Yes, you can rely on sheepdog's redundancy for sure.

> If I understand well, directio performances depends on the underlying physical storage so on a decent SSD, this could give good results right ?

It depends, but you can try and test the option with or without.

> I don't really understand the "-n" thing ... can you explain me what it does and in which case it is recommended to enable it ?
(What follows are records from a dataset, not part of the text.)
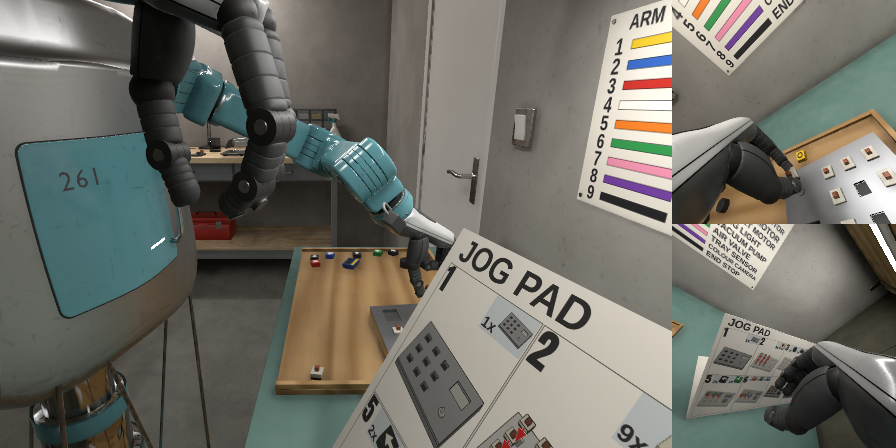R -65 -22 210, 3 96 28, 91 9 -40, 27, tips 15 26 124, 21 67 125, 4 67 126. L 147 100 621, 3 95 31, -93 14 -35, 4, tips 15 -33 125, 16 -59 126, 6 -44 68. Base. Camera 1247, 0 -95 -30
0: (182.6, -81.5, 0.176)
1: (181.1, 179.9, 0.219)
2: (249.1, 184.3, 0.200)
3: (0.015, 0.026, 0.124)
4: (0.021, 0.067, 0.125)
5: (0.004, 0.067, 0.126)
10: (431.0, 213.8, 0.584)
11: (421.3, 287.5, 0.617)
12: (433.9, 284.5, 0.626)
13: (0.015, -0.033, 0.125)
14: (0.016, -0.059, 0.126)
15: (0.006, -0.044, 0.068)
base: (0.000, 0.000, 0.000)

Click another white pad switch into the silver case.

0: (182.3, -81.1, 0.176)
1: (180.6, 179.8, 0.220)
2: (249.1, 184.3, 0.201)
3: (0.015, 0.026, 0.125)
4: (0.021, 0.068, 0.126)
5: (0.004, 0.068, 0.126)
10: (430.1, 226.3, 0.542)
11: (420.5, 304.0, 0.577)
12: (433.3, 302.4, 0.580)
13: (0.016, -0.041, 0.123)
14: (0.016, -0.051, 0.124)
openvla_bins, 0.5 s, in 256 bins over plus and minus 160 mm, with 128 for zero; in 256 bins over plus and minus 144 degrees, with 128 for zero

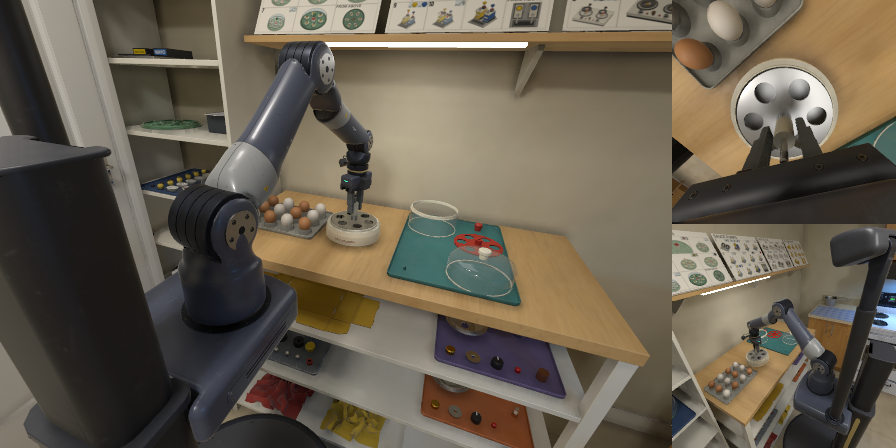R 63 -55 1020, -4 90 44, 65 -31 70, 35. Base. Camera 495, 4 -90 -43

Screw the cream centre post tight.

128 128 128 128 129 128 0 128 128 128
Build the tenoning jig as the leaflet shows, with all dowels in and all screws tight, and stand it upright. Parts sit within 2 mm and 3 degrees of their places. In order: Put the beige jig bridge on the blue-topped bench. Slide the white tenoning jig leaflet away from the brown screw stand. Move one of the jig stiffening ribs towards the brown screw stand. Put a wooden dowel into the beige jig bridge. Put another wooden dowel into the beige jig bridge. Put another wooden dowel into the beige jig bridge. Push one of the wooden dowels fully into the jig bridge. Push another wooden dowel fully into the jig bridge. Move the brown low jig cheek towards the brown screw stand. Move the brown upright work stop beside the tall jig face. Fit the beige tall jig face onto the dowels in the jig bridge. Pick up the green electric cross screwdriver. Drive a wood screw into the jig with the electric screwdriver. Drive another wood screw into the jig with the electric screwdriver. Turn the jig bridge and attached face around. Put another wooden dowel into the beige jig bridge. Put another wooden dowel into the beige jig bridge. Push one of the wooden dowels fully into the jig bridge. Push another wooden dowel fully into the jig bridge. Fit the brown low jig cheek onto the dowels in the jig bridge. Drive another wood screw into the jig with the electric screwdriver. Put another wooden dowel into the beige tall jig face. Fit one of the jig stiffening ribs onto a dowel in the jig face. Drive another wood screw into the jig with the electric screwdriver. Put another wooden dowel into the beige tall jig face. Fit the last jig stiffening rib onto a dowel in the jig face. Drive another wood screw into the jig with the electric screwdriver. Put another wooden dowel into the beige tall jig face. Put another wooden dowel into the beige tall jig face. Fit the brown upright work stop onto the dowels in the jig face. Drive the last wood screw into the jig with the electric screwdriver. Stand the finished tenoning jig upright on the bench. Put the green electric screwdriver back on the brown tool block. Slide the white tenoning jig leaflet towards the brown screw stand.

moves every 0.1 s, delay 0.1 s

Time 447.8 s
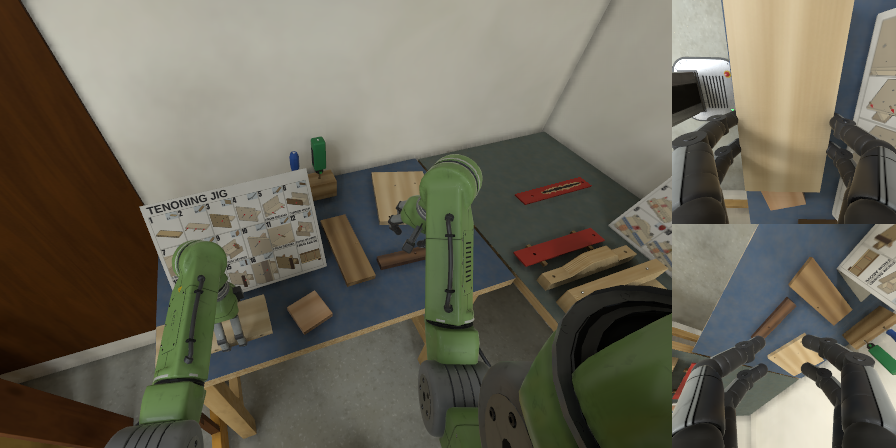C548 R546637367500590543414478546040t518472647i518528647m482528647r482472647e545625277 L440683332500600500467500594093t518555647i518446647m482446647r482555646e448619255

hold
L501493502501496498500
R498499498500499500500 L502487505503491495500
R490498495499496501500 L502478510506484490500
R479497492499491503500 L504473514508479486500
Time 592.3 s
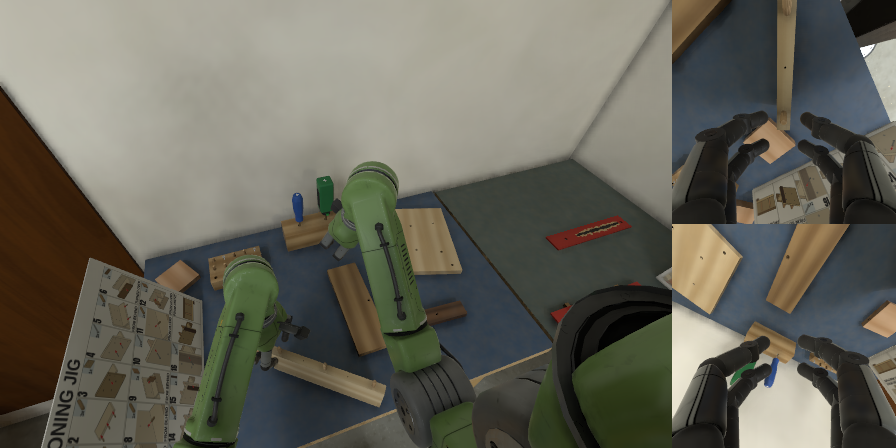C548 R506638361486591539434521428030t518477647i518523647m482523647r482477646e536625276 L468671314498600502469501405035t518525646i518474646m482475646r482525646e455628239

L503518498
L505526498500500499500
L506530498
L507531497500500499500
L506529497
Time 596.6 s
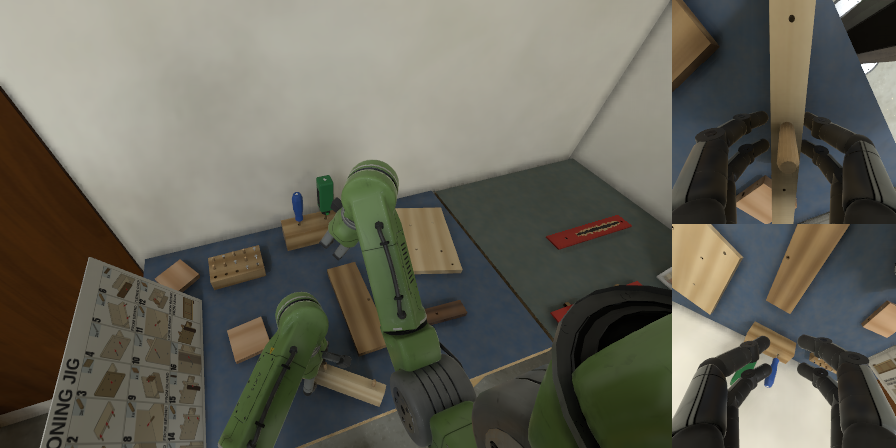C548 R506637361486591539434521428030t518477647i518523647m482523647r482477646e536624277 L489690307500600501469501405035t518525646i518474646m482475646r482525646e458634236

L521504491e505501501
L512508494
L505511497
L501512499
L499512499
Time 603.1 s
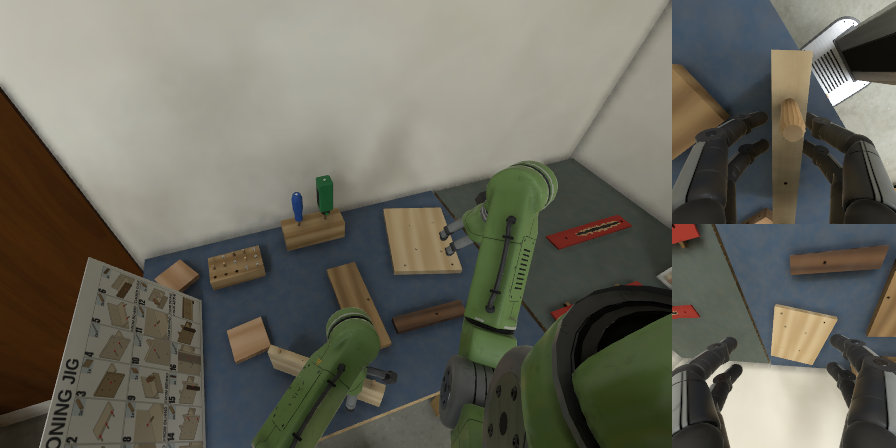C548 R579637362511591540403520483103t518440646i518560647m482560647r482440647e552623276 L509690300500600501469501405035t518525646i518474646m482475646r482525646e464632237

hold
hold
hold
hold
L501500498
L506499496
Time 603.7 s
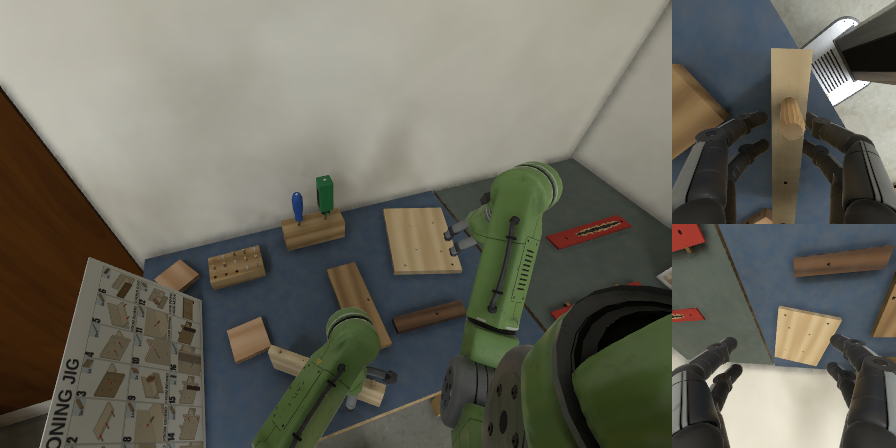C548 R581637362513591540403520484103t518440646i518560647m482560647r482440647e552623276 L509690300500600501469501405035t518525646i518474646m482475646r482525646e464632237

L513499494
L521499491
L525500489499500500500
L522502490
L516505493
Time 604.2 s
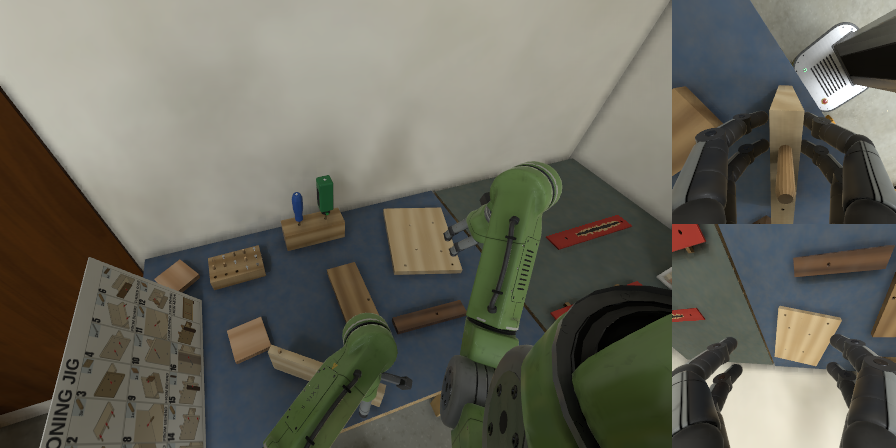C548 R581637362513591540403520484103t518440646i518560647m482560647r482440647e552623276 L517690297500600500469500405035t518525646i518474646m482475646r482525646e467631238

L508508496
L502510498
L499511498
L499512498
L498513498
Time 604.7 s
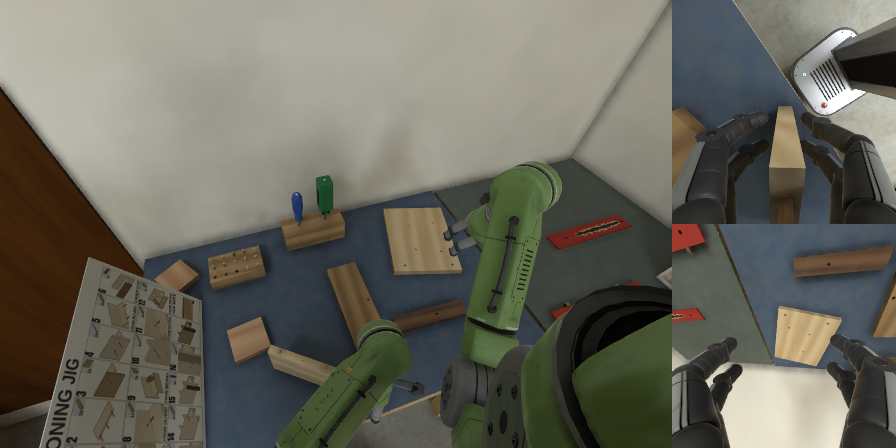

It drops 'O_SYNC' for openning the file, so your data might survice the power
outage in your data center, but most of the time, it won't courrupt your data
because of redundancy provided by sheepdog. I'd recommend you enable it if you
can see much improvement in performance.

> Last, I'm still asking myself which settings would be the best for cluster formating using Erasure Code. I have 9 nodes and I'd like to find the good balance between performances, capacity and security.
> As I understand, in the x:y tuple, I can't have less than x nodes alive for the cluster to remain functionnal and I can lose y nodes at the same time with no data loss and no downtime ... right ?
> Documentation is not very clear concerning x ... there (https://github.com/sheepdog/sheepdog/wiki/Erasure-Code-Support) it is written that x must be in the 2,4,8,16 range (so, power of 2) but there (http://www.sheepdog-project.org/doc/redundancy_level.html), it is written that it can be a multiply of 2 (2,4,6,8,10,12,...) ... Which one is right ?

power of 2 is right because the x must be divisor of 4M.

> For my concern, I was hesitating between these settings :
> - 4:2 because I can run with very few nodes but I can lose only 2 nodes and the ratio is 0.5 which seems a good balance (only 1.5x the vdi size as real storage usage and recovery divided by 2)
> - 6:3 which would give me the same ratio but would give me the ability to lose 3 nodes (but I'll need to have 2/3 of my cluster still alive so in that case, it just fits my current configuration)

6:3 isn't a valid tuple so you can only choose 4:2, which I think is reasonable
for your setup.

Thanks,
Yuan